Campillai, de 37 años, es una de las víctimas más simbólicas de la brutalidad policial que se empleó en Chile para sofocar las protestas que estallaron en octubre contra el Gobierno y la desigualdad y que fue denunciada por organismos como ONU o Amnistía Internacional.
Su caso y el de Gustavo Gatica, el otro joven que perdió la vista en la crisis social, dieron la vuelta al mundo y visibilizaron la epidemia de mutilados oculares que dejaron las revueltas.
Según el independiente Instituto Nacional de Derechos Humanos (INDH), 460 personas resultaron con lesiones oculares tras recibir disparos de balines o lacrimógenas por parte de las fuerzas de seguridad, de las cuales 35 sufrieron pérdida total de uno de los ojos y dos quedaron ciegas.
“Más que órdenes directas, los carabineros se sintieron con el derecho a disparar a la cara”, indica, en referencia a las nulas reprimendas públicas por parte del presidente chileno, el conservador Sebastián Piñera.
Tanto la baja laboral como todas las operaciones a las que se ha sometido hasta ahora han corrido a cargo de la mutualidad porque no ha recibido ningún tipo de ayuda estatal. Ni siquiera una llamada del Gobierno o de la dirección de Carabineros.
“Ya no quiero que vengan, ya pasó su momento. Solo les pido que se sumen a la querella que interpuse y que se haga justicia”, admite.
MIEDO A LA IMPUNIDAD
El cuerpo policial abrió un sumario interno y dio de baja el pasado 14 de agosto a dos funcionarios por no prestarle auxilio, pero no reconoció ni uso excesivo de la fuerza ni incumplimiento de protocolos. Paralelamente se inició una investigación judicial que apenas tiene avances.
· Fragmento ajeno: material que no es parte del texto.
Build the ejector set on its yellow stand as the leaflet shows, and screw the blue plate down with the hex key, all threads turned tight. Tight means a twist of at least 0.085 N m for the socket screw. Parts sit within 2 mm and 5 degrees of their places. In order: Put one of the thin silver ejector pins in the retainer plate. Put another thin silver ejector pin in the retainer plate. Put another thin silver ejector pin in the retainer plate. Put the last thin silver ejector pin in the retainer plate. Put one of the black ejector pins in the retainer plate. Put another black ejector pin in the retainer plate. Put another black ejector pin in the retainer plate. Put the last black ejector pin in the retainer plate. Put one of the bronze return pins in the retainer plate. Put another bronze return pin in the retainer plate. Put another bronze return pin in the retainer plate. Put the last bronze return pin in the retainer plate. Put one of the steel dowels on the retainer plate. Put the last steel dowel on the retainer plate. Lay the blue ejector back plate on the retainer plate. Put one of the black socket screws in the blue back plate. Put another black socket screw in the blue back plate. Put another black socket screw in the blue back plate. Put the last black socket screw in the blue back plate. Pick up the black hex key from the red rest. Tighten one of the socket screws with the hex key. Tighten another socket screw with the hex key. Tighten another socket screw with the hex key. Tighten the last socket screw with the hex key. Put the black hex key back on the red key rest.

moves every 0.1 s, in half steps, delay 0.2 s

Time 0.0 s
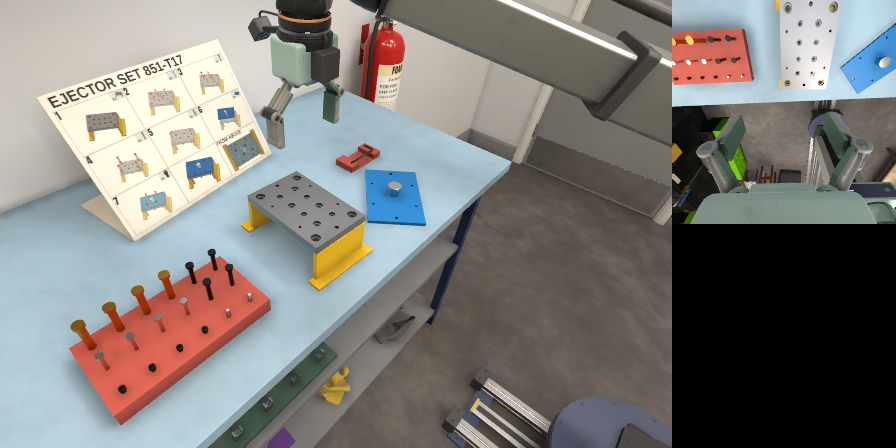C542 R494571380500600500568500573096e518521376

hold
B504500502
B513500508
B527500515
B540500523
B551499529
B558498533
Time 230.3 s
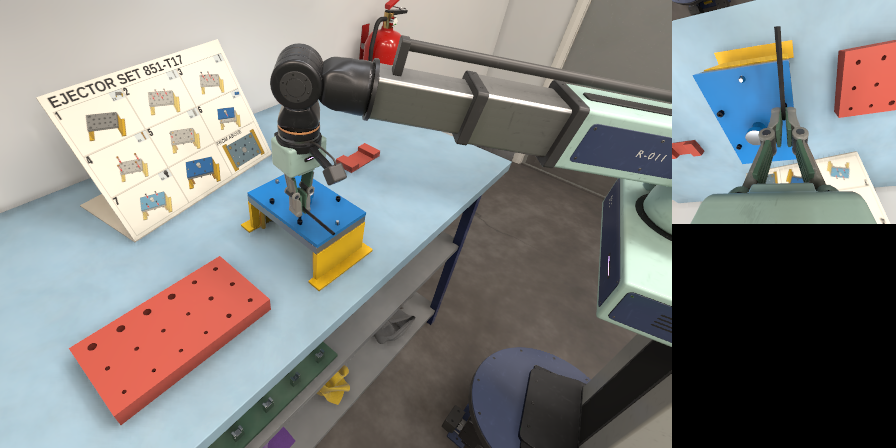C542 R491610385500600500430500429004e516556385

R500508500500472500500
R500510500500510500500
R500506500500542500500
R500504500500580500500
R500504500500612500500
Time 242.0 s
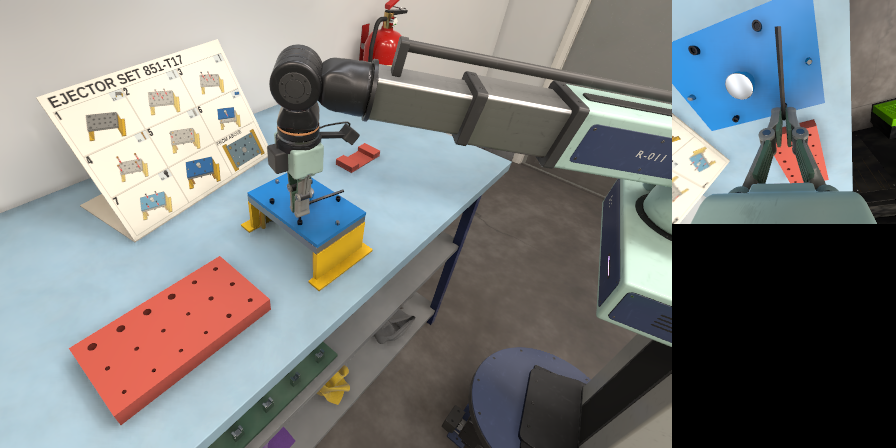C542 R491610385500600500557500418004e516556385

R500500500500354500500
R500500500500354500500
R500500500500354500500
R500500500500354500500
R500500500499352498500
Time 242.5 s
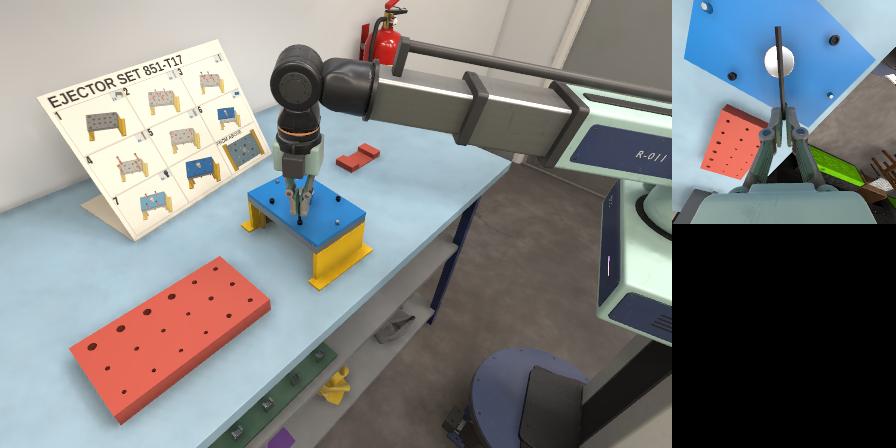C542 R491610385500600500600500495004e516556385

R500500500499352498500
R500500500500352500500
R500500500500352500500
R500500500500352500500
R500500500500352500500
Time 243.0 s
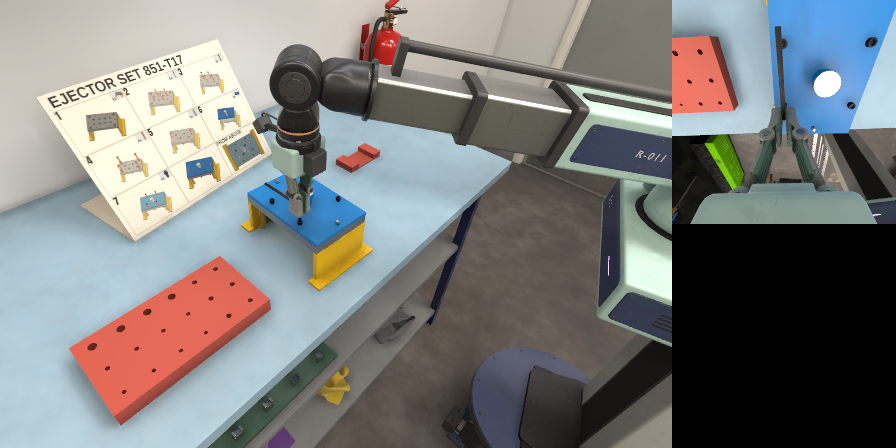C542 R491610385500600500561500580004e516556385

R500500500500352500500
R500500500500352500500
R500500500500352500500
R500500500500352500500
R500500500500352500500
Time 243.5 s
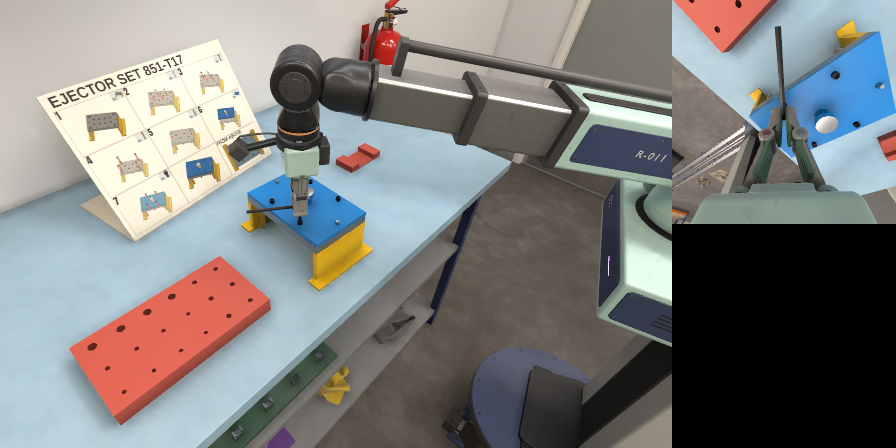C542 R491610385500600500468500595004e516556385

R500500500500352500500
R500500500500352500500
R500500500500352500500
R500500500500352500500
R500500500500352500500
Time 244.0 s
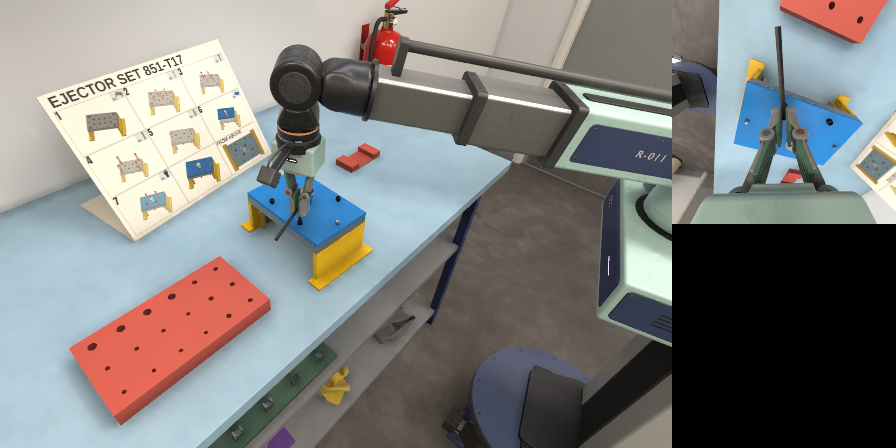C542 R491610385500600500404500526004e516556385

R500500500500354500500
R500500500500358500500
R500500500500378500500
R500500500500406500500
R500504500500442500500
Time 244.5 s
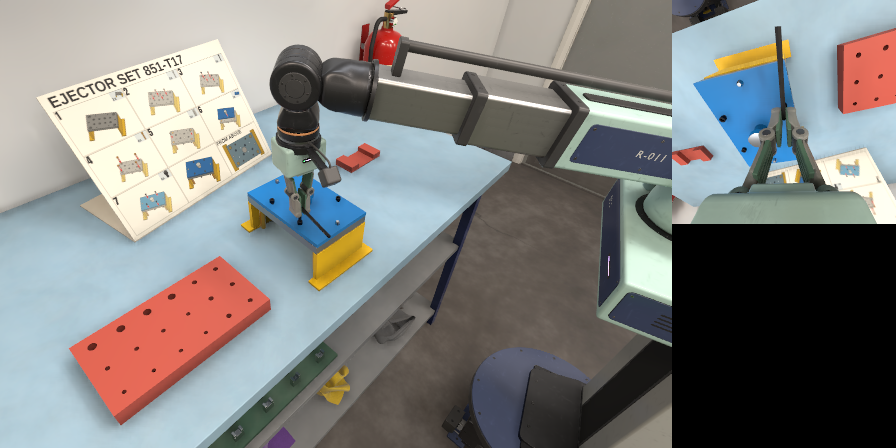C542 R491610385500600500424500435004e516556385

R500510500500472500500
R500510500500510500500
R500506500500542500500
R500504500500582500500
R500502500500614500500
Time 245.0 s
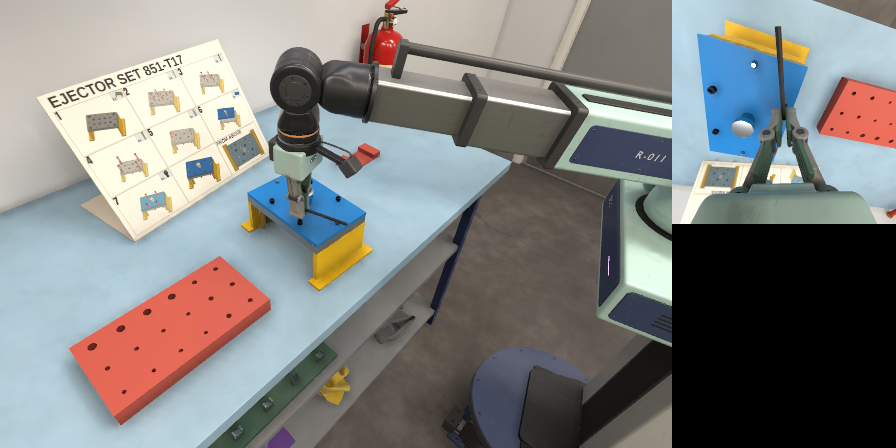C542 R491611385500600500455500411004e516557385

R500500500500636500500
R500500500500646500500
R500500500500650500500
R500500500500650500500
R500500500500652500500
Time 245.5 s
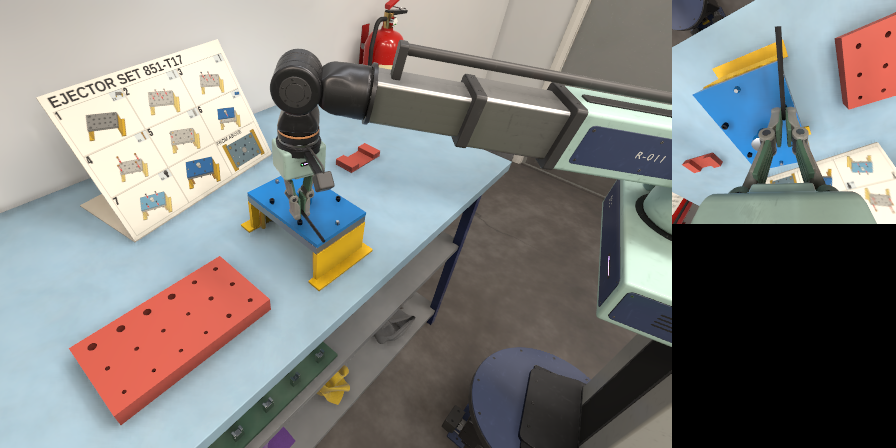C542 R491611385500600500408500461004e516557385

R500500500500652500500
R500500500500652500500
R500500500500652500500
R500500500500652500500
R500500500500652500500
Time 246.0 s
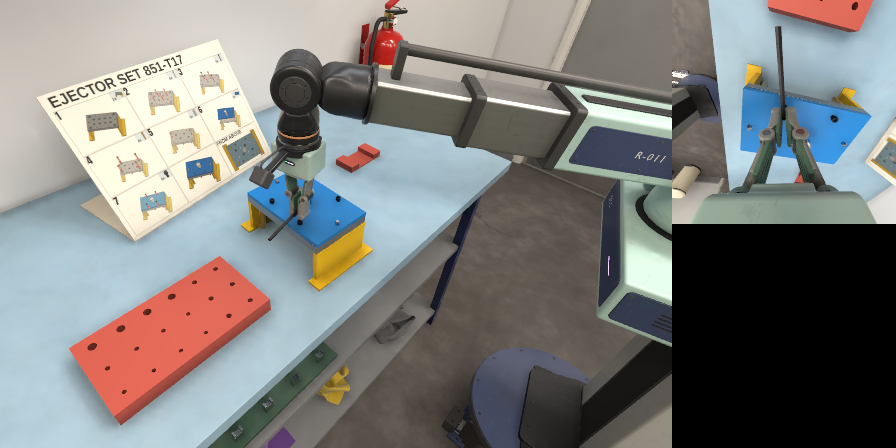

Campillai reconoce que durante estos meses ha sentido mucho miedo a la impunidad, pero que la detención la semana pasada de un ex teniente coronel por los fatales disparos a Gatica supone un soplo de esperanza para su caso y el resto de víctimas.
“No es sólo responsable el que me disparó, que sin duda tiene culpa, sino que acá había un piquete completo y había alguien que estaba al mando. Alguien tenía que haber puesto orden y no lo hizo”, reivindica.
Está convencida de que las protestas volverán cuando pase la pandemia porque “no se le ha dado ninguna respuesta a las demandas sociales” y tiene miedo de que su familia, que siempre ha sido testigo de la convulsionada política chilena desde bastidores, salga esta vez a marchar.
Mientras tanto, se encuentra a la espera de comenzar un curso de informática para reincorporarse al mundo laboral en cuanto termine su recuperación y está centrada en su hijo más pequeño, de 9 años, al que no quiere “educar en el rencor”.
“Nadie me va a devolver mis ojitos. Tenemos que tirar para adelante 'ná' más”, concluye.